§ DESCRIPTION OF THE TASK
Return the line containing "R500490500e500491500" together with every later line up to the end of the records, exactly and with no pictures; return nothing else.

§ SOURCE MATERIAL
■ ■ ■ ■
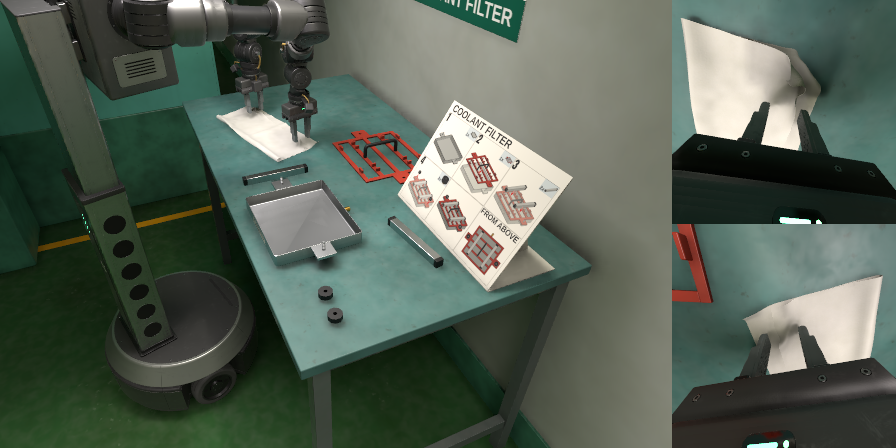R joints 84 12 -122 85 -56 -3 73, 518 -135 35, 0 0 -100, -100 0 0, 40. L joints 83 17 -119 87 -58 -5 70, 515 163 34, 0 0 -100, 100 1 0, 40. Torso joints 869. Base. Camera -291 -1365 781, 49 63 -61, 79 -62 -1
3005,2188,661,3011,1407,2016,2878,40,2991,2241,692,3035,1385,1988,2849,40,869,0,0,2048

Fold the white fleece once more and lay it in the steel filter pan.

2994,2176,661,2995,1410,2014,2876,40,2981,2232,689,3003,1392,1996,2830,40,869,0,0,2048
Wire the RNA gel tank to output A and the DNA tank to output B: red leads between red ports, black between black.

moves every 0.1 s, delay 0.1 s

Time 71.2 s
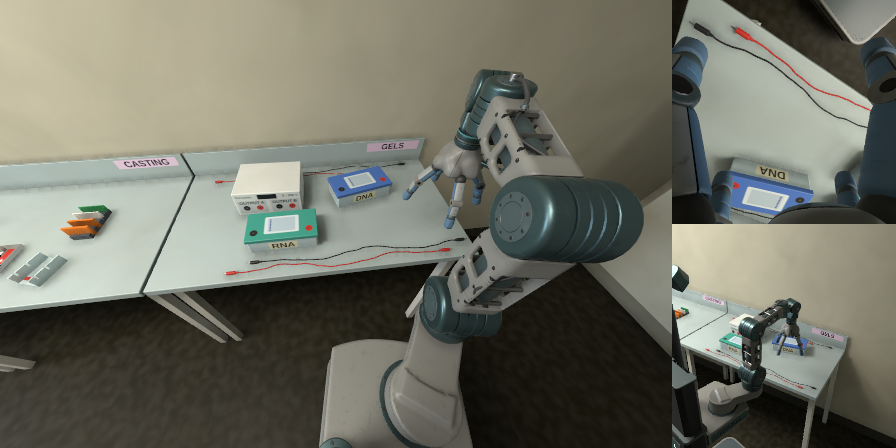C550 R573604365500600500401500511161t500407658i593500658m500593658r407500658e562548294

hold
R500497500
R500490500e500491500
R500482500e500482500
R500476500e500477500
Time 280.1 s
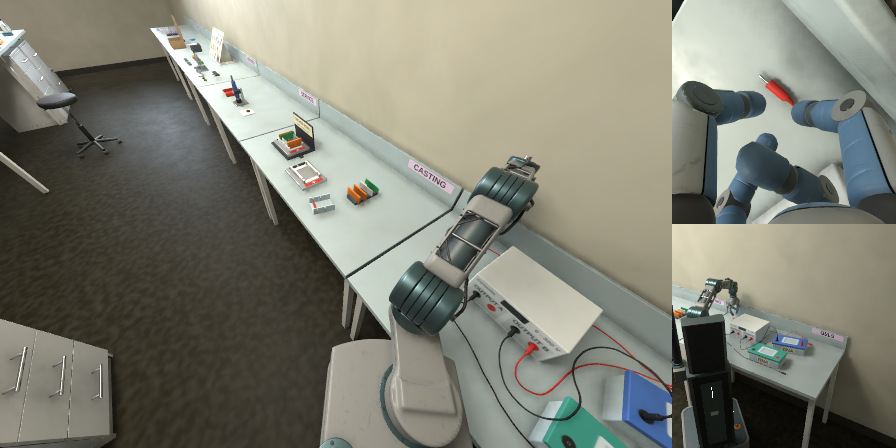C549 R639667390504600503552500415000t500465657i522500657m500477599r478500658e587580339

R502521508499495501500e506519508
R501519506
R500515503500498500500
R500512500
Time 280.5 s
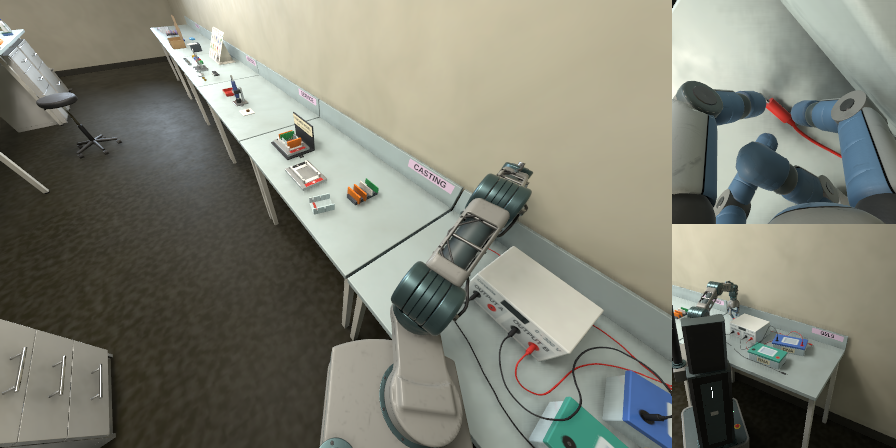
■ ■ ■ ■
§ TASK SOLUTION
R500490500e500491500
R500482500e500482500
R500476500e500477500
Time 280.1 s
C549 R639667390504600503552500415000t500465657i522500657m500477599r478500658e587580339

R502521508499495501500e506519508
R501519506
R500515503500498500500
R500512500
Time 280.5 s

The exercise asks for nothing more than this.